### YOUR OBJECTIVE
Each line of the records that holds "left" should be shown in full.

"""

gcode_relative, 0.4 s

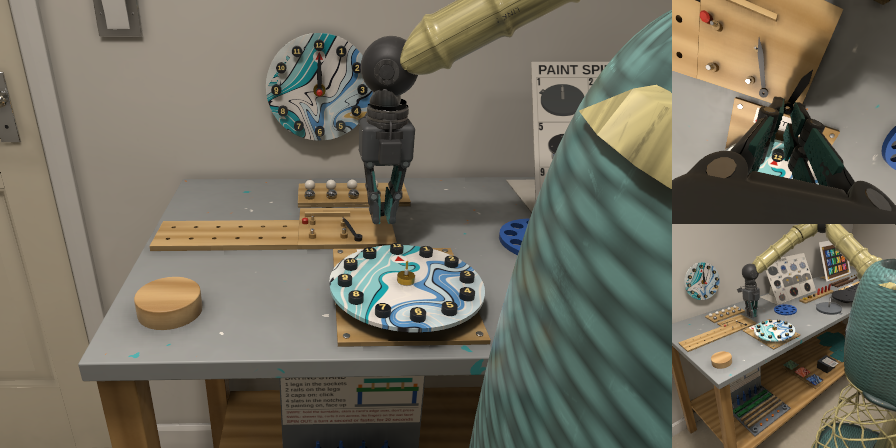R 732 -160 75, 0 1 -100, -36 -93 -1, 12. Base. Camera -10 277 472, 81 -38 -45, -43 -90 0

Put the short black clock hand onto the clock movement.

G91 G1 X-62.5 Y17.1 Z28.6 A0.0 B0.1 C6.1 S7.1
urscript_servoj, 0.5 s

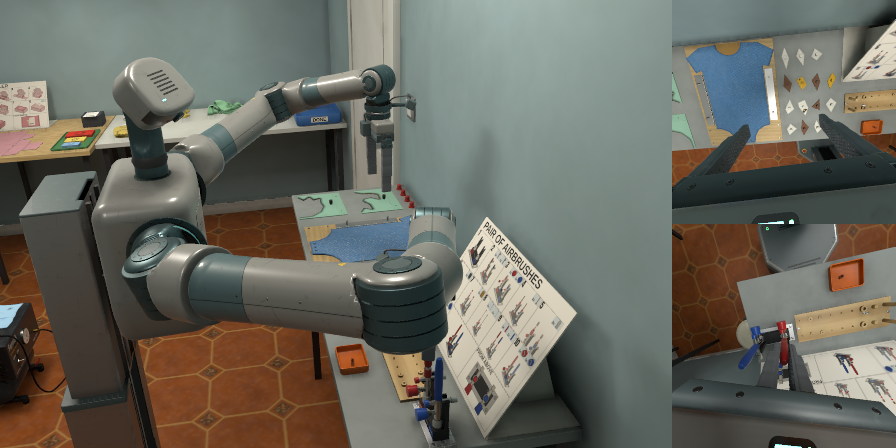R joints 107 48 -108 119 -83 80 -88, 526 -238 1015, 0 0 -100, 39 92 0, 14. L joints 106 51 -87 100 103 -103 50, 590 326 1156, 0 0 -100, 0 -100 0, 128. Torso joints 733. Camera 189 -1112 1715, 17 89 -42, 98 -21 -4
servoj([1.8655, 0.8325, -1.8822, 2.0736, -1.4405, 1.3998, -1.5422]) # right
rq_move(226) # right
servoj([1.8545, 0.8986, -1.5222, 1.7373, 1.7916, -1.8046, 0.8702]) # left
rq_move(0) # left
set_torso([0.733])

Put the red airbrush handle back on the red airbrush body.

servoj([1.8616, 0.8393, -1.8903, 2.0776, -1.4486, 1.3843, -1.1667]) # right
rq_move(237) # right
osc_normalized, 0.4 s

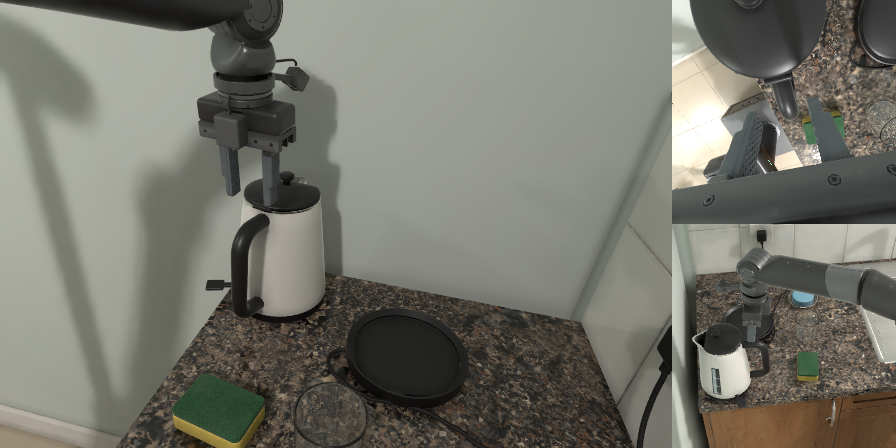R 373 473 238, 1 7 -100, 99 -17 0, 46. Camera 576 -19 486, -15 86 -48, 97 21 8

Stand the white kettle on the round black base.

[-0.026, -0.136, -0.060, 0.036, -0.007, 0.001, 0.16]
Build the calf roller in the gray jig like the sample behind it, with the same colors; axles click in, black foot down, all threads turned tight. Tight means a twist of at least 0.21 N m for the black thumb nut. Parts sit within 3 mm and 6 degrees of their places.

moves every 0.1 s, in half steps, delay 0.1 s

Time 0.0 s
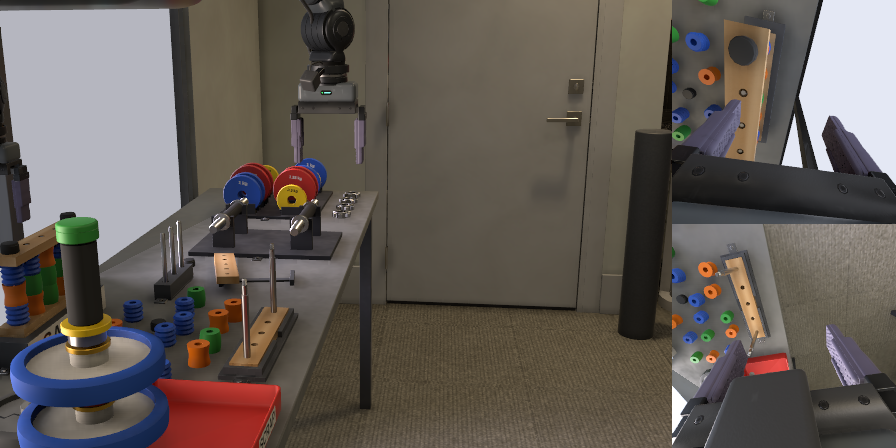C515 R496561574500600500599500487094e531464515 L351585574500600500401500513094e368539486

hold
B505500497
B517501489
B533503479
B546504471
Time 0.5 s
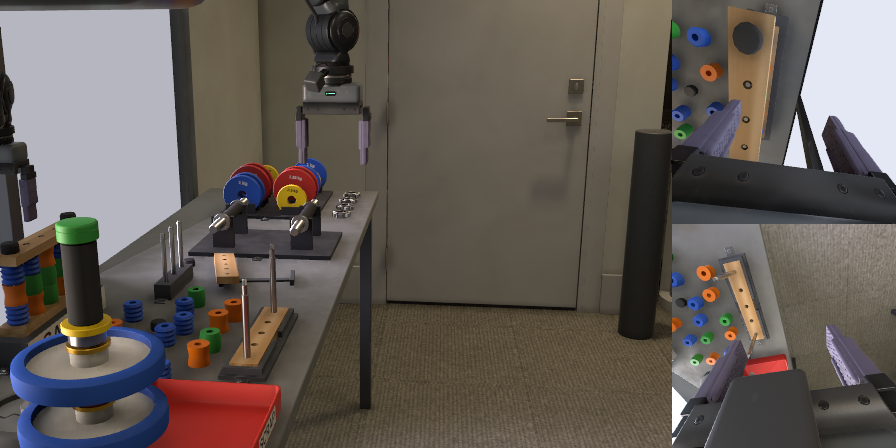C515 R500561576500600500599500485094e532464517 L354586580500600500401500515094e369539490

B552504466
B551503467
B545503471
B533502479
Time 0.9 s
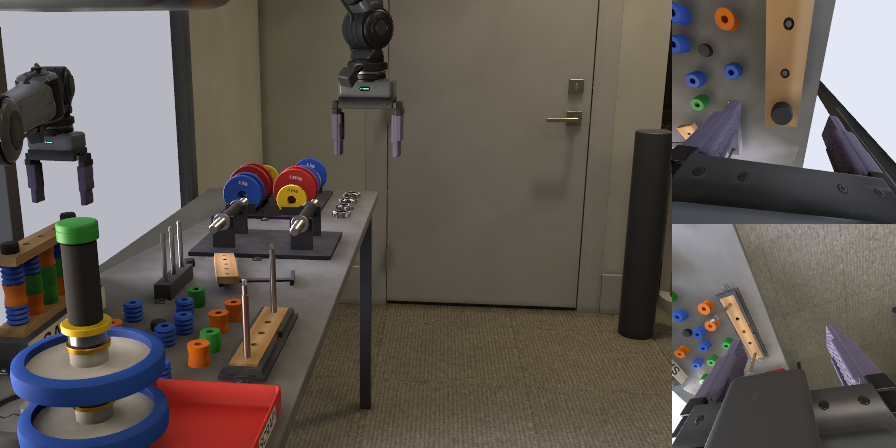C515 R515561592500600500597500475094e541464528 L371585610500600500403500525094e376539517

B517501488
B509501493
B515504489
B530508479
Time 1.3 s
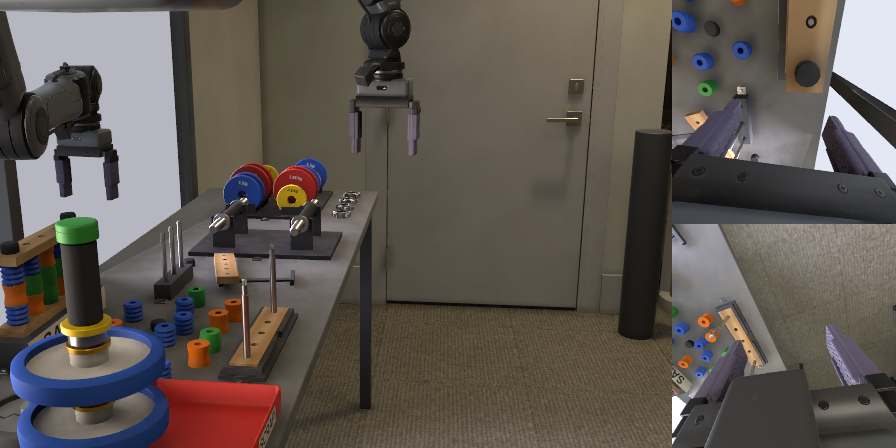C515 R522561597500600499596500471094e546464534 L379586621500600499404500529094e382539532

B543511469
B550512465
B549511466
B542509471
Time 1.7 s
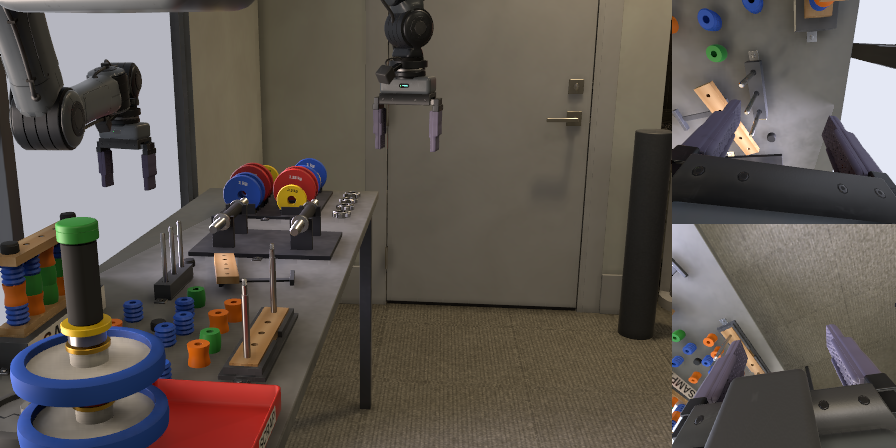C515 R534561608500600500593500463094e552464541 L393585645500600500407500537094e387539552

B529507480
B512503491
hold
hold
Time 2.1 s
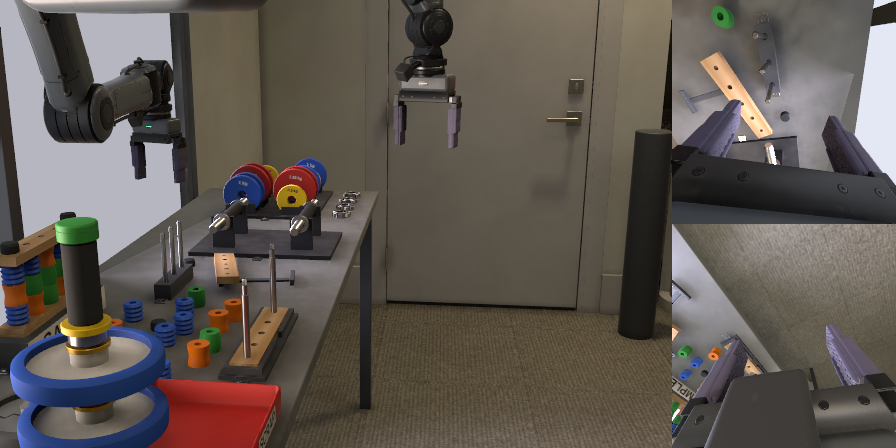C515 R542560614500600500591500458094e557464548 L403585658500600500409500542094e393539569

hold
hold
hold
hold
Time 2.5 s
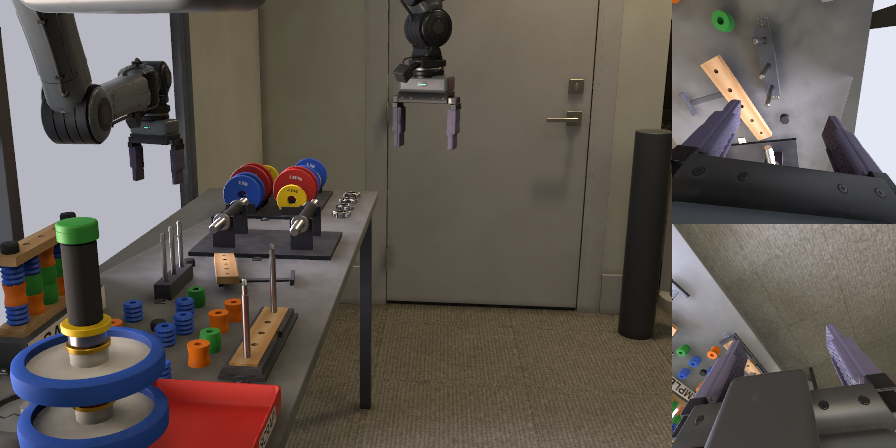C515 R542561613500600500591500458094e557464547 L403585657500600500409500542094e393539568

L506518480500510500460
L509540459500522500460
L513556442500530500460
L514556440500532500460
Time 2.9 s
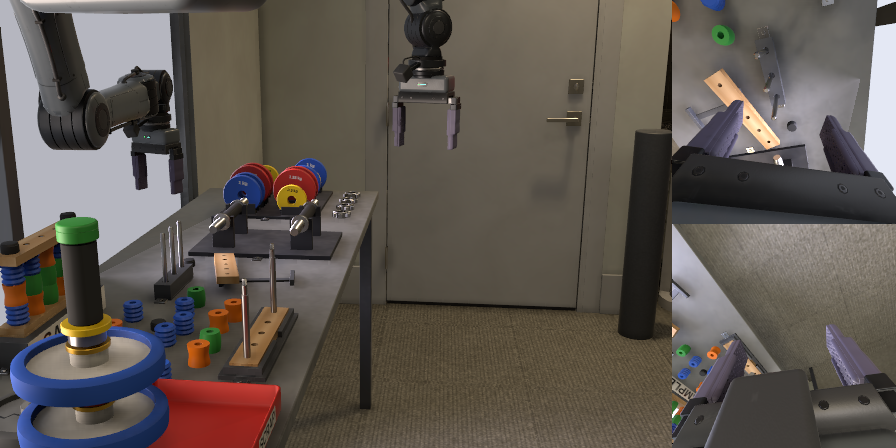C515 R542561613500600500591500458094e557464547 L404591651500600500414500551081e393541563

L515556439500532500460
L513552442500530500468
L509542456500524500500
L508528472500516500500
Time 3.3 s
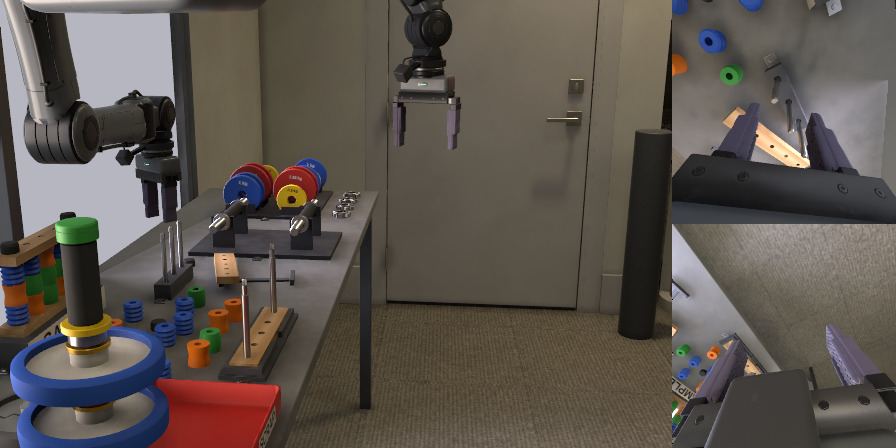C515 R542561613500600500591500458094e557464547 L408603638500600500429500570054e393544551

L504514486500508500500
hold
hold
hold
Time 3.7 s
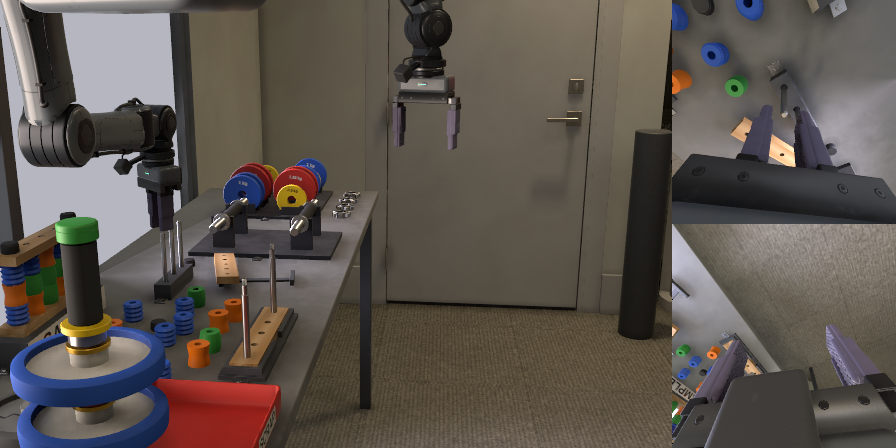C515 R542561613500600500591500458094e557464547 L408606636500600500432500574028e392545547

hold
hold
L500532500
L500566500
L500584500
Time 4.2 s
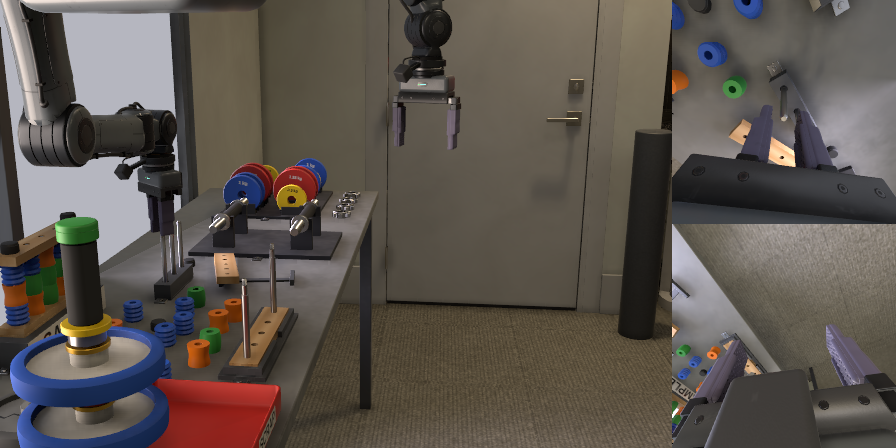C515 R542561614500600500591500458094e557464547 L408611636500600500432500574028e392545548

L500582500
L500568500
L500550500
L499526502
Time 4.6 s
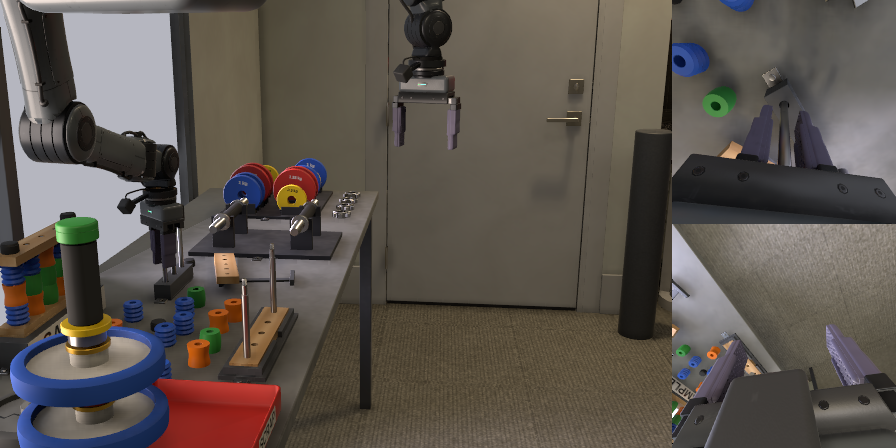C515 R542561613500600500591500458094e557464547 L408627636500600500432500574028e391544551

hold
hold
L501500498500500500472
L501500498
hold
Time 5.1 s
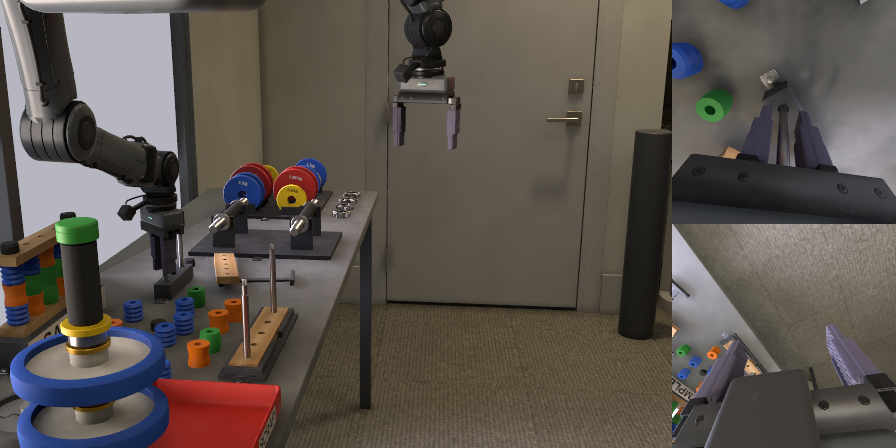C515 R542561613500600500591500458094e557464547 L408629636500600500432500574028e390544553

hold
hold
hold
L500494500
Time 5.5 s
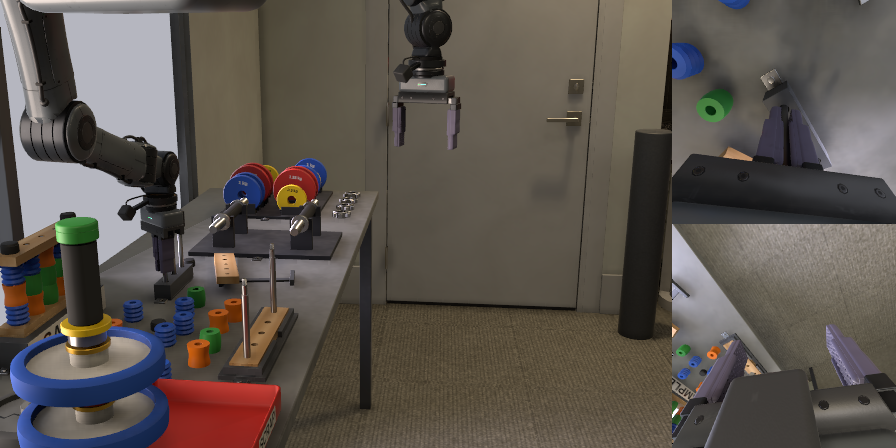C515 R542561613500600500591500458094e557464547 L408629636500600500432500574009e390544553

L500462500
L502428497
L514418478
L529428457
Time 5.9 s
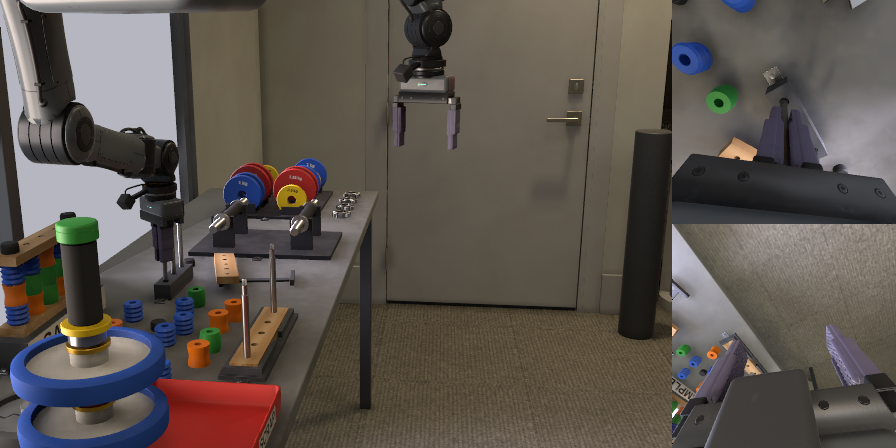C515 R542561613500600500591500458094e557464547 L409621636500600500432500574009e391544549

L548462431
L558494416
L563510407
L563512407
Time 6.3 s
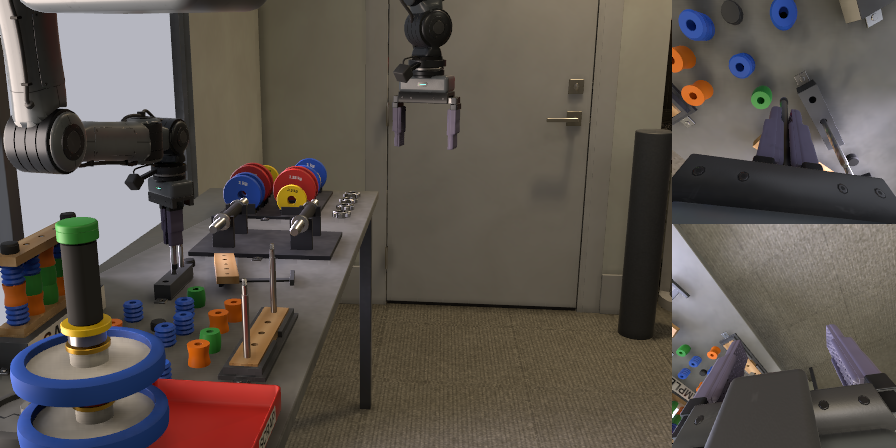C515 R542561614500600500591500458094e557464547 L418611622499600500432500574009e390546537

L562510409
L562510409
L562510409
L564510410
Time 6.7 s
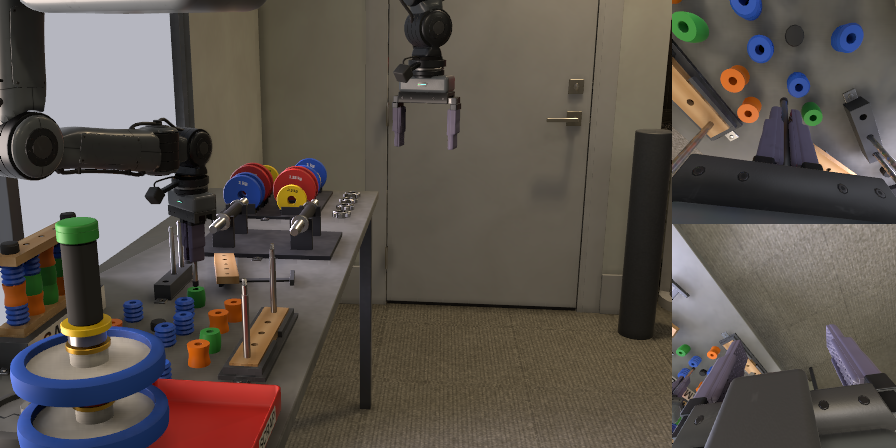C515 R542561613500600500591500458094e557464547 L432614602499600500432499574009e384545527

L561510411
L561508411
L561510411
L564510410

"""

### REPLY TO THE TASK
servoj([1.8545, 0.8986, -1.5222, 1.7373, 1.7916, -1.8046, 0.8702]) # left
rq_move(0) # left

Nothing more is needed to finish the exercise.